Debussy : Préludes Livre I + Feux d'artifice.
Maurizio Pollini (Philharmonie).


Je crois que c'était mon troisième récital tout piano depuis mon installation dans la région, il y a dix ans. Raté beaucoup de choses intéressantes à cause de problèmes d'agenda (Dupont, Medtner, Szymański, Rzewski…), mais globalement, c'est essentiellement lié aux programmes très conventionnels, alors que ce répertoire est si vaste ! C'était donc un récital de transcriptions d'oratorios, symphonies et opéras pour deux pianos pour le premier ; de soviétiques pour le second (Roslavets, Mossolov, Lourié…).

Pourquoi donc aller voir ces tubes ? D'une part Paris roupille gentiment pendant les vacances scolaires de la zone C, toujours moins de concerts dans ces périodes pour une raison que j'ignore. Par ailleurs j'aime passionnément Chopin. Et je fais ce que je veux d'abord.
D'autre part et surtout, j'étais curieux d'entendre Pollini en salle : voilà un pianiste qui, cassant et glacial dans ses années de jeunesse, a radicalement changé sa technique pour devenir le maître d'un jeu beaucoup plus profond, où le corps entre dans le piano en créant une infinité de strates timbrées de façon distincte. Il y a un monde entre ces deux périodes (la seconde commence vers la toute fin des années 90). Que cela produit-il en vrai ?

Il se confirme que Pollini est un grand pianiste, et qu'il est devenu un grand poète, de très belles couleurs en suspension, en sens de la superposition des informations simultanées qui rend tout lisible.

Et cependant, je suis sorti du concert assez perplexe : l'âge l'a rattrapé entre les dernières bandes que j'avais entendues de lui (qui avaient au moins 5 ans) et ce qu'il a produit la semaine passée à la Philharmonie. On sent qu'il manque désormais de la vigueur dans les bras, et que l'impulsion ne va plus au fond des touches, que le jeu est devenu peu puissant, plus limité en surface du son.

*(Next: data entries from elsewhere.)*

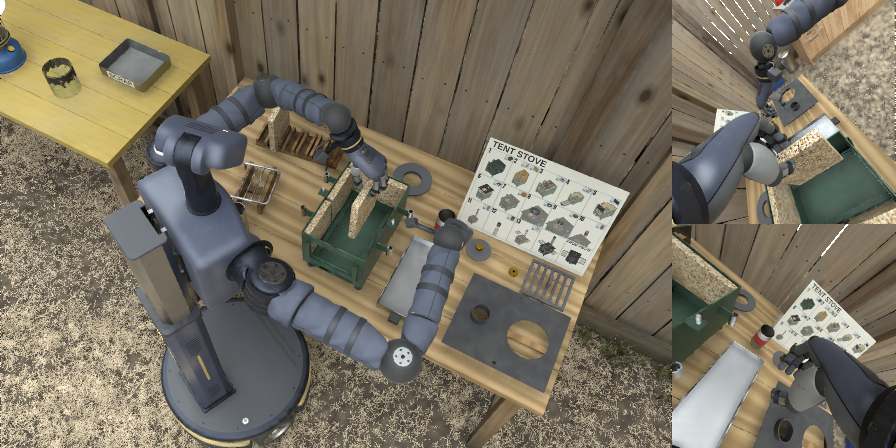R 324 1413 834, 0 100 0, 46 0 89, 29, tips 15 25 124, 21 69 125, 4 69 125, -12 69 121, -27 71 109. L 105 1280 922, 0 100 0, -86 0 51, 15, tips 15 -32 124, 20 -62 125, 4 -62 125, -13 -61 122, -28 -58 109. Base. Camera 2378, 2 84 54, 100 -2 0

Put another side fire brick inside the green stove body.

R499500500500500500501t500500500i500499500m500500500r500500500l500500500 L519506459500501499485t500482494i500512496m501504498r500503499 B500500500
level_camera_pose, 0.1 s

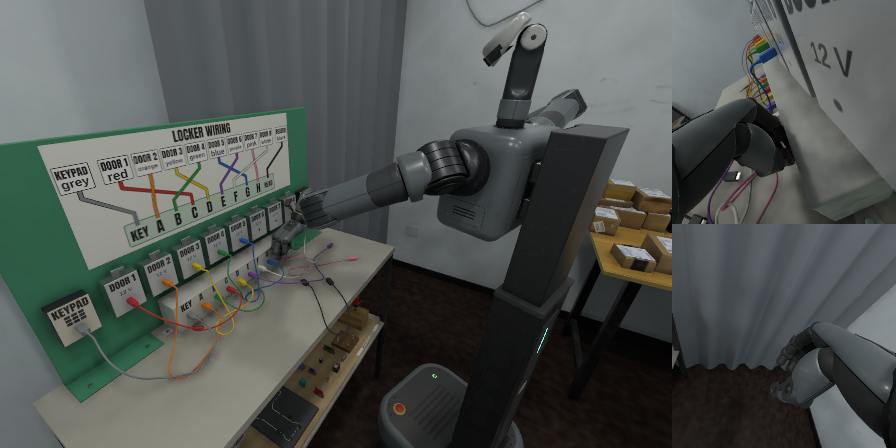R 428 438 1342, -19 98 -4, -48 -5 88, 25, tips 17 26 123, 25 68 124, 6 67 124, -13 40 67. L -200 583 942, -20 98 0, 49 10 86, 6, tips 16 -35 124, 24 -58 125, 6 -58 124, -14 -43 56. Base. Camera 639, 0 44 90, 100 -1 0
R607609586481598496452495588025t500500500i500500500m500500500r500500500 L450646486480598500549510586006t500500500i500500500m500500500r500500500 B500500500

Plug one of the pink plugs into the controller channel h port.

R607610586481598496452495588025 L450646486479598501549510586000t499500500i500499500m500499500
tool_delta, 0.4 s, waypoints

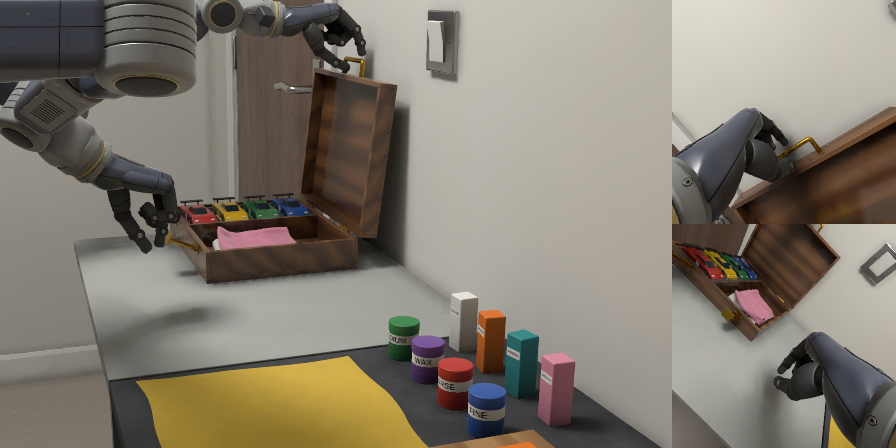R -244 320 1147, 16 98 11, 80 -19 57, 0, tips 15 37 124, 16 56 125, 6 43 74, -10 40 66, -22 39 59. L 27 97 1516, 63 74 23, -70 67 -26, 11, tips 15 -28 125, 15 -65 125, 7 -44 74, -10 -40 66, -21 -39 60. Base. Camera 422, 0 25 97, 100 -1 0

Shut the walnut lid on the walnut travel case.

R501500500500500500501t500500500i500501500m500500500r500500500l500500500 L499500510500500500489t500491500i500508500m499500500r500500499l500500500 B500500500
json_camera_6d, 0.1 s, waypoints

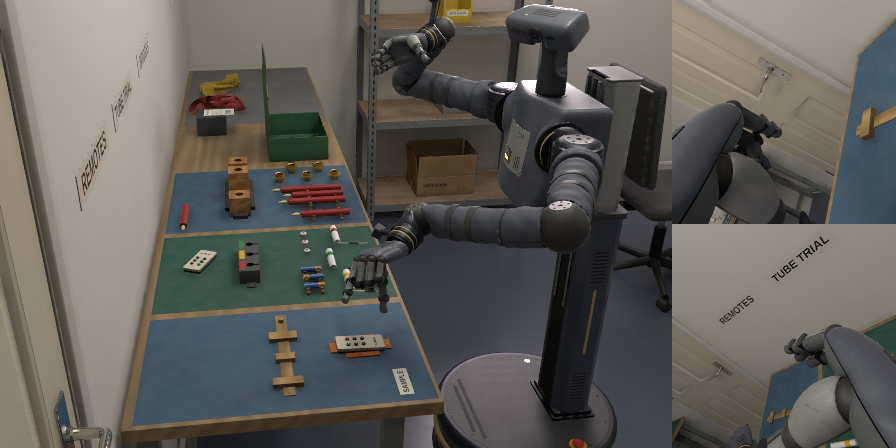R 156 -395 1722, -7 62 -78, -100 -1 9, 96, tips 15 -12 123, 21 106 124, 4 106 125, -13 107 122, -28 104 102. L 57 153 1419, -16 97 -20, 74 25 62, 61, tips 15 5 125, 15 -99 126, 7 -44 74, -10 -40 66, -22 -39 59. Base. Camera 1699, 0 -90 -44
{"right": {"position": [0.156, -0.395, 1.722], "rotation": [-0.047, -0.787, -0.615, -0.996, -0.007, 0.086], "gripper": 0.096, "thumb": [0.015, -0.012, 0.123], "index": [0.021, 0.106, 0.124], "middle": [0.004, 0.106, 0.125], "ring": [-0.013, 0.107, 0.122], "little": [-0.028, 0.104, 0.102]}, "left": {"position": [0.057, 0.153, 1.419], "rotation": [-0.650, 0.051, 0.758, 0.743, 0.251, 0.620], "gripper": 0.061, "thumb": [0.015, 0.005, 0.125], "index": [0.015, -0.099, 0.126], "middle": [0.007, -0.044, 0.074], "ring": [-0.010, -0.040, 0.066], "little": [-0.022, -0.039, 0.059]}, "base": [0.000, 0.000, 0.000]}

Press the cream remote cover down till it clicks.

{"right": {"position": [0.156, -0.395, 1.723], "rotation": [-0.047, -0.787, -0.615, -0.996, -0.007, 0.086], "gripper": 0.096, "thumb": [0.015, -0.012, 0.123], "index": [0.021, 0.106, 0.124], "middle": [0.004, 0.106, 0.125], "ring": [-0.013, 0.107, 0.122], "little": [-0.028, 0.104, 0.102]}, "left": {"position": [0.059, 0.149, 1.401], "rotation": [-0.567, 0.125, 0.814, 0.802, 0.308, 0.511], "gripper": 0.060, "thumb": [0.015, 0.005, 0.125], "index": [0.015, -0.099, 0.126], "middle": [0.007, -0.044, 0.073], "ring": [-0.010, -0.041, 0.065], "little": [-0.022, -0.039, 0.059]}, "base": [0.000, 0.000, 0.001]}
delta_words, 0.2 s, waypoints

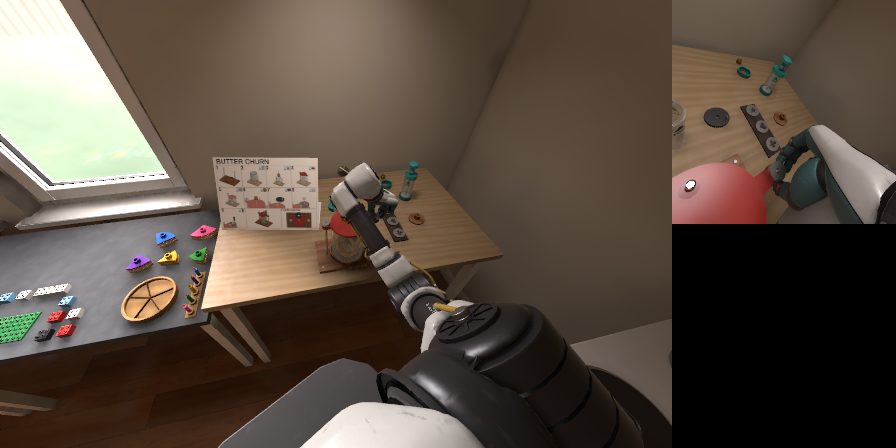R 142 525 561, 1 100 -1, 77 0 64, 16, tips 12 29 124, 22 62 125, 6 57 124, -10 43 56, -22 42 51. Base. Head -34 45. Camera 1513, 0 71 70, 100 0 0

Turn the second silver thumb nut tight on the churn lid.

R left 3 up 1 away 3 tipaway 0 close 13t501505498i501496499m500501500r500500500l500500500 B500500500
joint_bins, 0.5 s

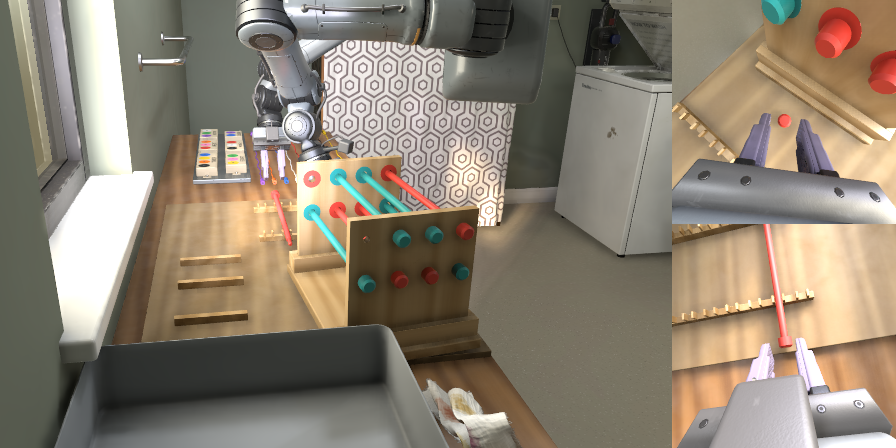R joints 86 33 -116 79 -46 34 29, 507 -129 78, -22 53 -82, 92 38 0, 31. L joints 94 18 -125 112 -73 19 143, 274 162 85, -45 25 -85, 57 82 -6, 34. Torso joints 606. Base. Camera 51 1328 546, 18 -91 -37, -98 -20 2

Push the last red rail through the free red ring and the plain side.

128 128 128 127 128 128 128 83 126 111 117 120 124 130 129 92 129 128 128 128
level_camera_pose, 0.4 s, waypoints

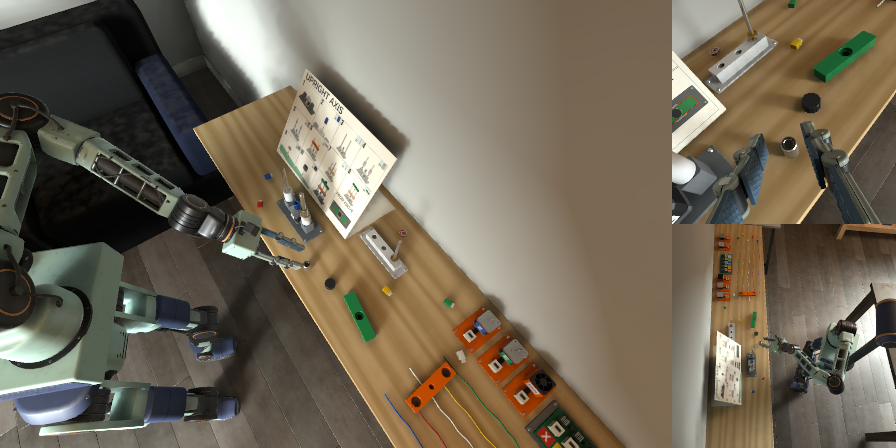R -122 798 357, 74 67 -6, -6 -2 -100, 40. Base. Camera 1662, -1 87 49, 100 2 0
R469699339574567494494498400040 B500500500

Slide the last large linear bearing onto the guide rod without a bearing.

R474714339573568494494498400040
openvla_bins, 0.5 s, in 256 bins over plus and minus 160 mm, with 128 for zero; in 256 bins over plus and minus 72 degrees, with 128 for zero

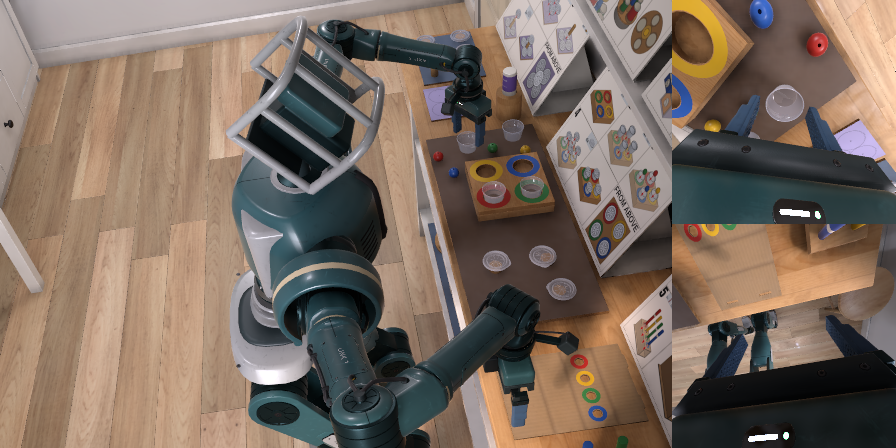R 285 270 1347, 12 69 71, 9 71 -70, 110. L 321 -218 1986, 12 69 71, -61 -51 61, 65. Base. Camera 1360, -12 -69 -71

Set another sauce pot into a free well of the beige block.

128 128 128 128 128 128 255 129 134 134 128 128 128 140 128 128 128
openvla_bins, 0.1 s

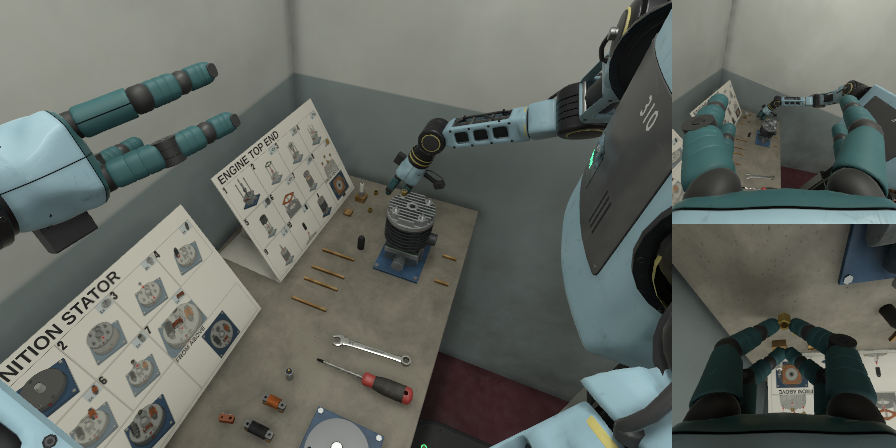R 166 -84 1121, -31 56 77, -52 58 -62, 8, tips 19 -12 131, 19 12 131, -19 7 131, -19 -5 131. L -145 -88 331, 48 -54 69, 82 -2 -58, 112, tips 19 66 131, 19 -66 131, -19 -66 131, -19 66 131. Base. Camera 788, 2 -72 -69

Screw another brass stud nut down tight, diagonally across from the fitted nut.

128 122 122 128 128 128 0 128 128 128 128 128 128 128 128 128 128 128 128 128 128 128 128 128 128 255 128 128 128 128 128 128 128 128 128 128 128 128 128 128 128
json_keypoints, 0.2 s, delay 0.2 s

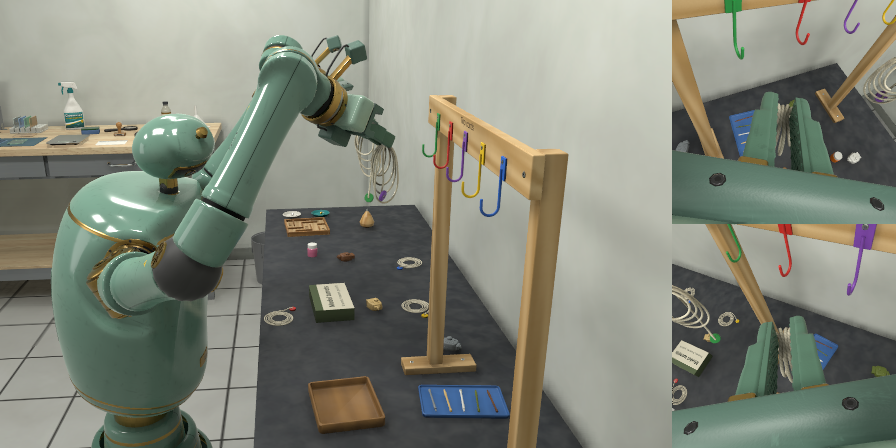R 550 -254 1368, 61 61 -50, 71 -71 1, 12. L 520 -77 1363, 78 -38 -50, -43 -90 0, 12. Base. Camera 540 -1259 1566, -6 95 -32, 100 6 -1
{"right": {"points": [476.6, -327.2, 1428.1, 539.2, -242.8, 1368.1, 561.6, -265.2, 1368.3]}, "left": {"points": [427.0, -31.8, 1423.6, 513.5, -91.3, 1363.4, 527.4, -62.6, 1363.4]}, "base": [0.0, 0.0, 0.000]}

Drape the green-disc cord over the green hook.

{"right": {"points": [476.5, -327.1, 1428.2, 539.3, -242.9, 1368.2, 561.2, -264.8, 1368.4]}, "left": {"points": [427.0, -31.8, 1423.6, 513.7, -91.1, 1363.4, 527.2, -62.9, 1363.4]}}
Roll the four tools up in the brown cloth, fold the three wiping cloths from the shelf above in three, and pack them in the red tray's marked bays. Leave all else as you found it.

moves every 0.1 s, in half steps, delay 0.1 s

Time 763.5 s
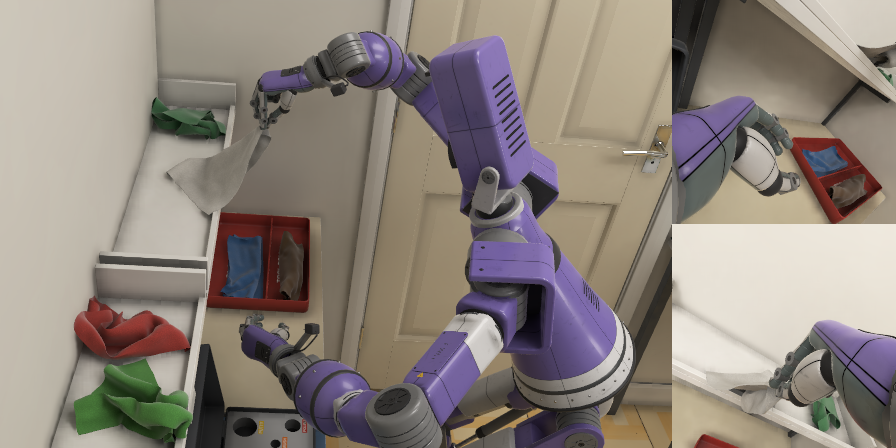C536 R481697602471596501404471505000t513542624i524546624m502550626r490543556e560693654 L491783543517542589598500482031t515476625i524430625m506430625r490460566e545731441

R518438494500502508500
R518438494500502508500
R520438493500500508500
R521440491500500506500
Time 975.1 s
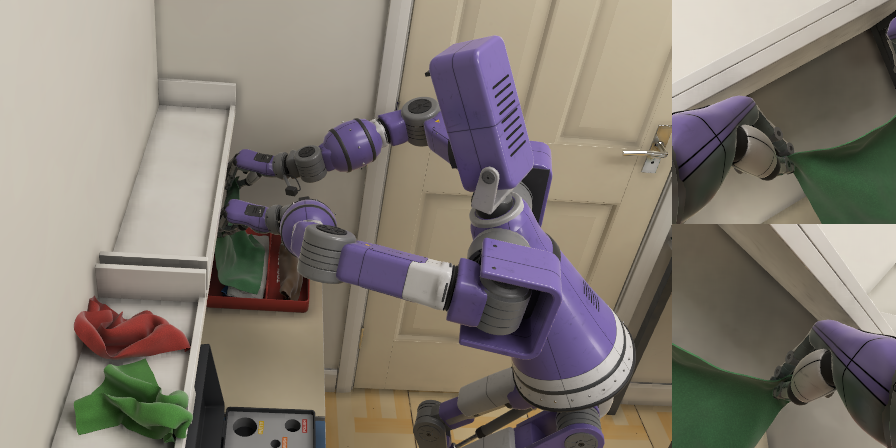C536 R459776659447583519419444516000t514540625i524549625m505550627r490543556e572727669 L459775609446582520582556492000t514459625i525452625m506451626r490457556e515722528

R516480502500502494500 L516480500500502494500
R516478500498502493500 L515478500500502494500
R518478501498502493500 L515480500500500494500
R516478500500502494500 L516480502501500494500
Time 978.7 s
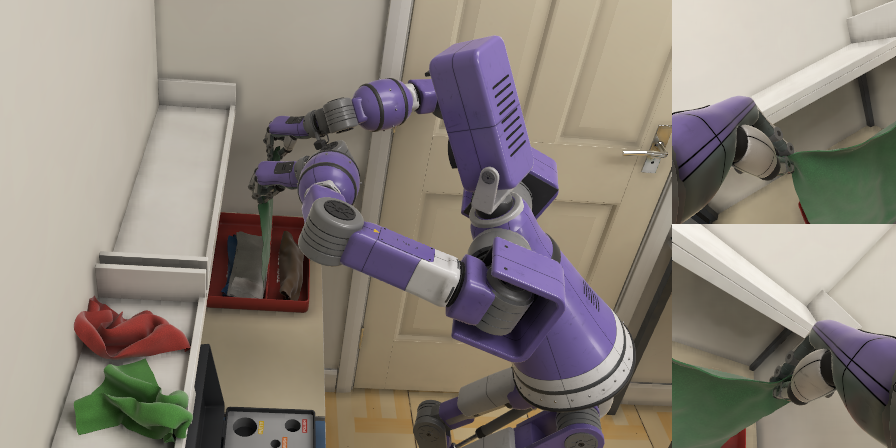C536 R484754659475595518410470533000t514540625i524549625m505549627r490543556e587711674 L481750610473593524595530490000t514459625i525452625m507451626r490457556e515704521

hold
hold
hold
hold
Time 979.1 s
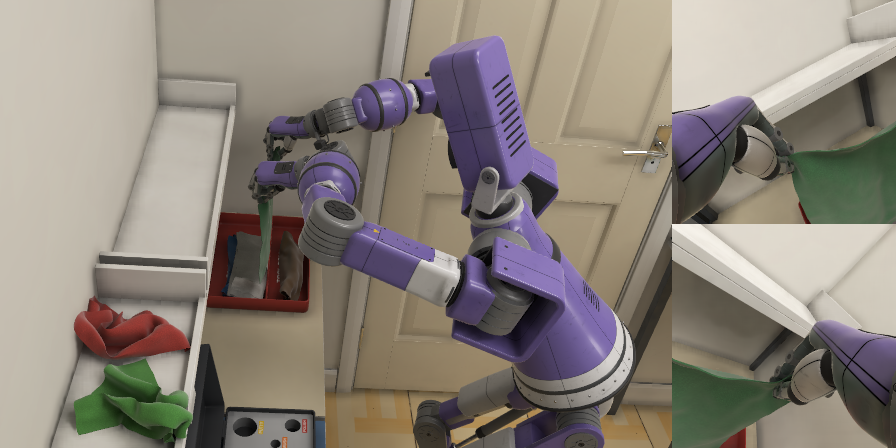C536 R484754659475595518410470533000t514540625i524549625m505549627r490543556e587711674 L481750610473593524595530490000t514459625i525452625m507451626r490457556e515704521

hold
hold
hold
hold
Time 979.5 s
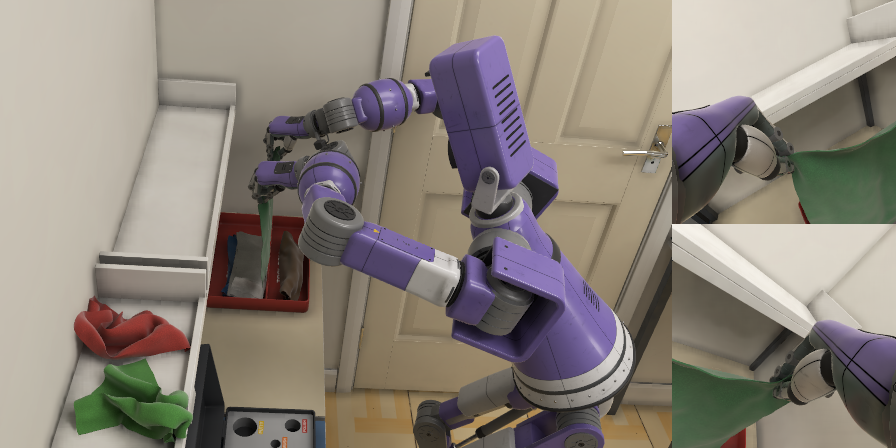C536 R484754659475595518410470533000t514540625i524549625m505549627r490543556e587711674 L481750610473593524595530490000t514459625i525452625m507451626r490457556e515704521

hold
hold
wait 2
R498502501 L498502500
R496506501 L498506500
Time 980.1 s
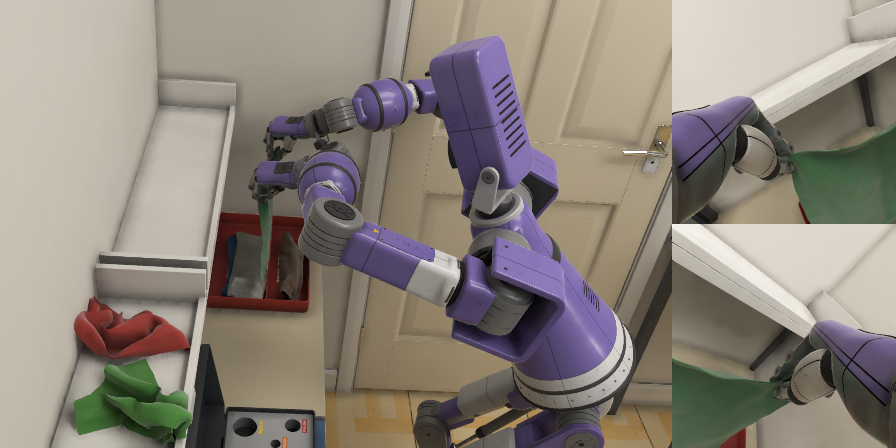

Ce n'est pas bien grave.
En revanche je ne comprends pas comment un homme qui a dévoué sa vie au piano avec la plus haute exigence, peut se sentir prêt à jouer comme cela en public : pourquoi diable avoir programmé ce Troisième Scherzo de Chopin ? Et, si c'est une méforme passagère, pourquoi avoir donné cette redoutable Première Ballade en dernier bis ? Des pains partout, les octaves ne passait pas, il était obligé de les ralentir soudainement pour les mettre au bon endroit (quand on a un peu pratiqué, on sent très facilement ce qui est du rubato et ce qui relève du damage control). Dans la fin de la Ballade (une strette presto con fuoco où il faut beaucoup de fermeté musculaire pour des figures qui font culbuter la main autour du pouce à grande vitesse), beaucoup de notes ne sortaient pas, les accents sur les sommets de progression manquaient (là encore, pas délibéré, juste un manque de force), et il y en avait bon nombre à côté. Il n'aurait pas eu un diplôme de milieu de parcours en conservatoire avec cela… Pourquoi s'infliger cette humiliation publique, alors qu'il aurait pu jouer des pièces moins virtuoses où ses talents de coloriste auraient fait merveille, comme les deux nocturnes suspendus de début de programme, comme ses Pas sur la neige ?

Au demeurant, passé un bon moment avec ces très belles œuvres et cette interprétation sensible (qui, en effet, le différencie de n'importe quel pianiste), mais déjà qu'on sait que la notoriété ne signifie pas la supériorité, ici c'était même une démonstration inverse : le public a fait un accueil très chaleureux au nom de Pollini, à la mémoire de ce qu'il fut, et pas au concert tel qu'il était, et qu'un autre aurait pu assurer (certes sans remplir la Philharmonie…) avec davantage de pertinence.
Ça ne me gêne pas en soi, on a le droit de garder de la tendresse pour des artistes déclinants, c'est surtout la motivation de Pollini qui me laisse interdit : quelle satisfaction retire-t-il à exposer ses limites, alors qu'il pourrait simplement adapter son répertoire ?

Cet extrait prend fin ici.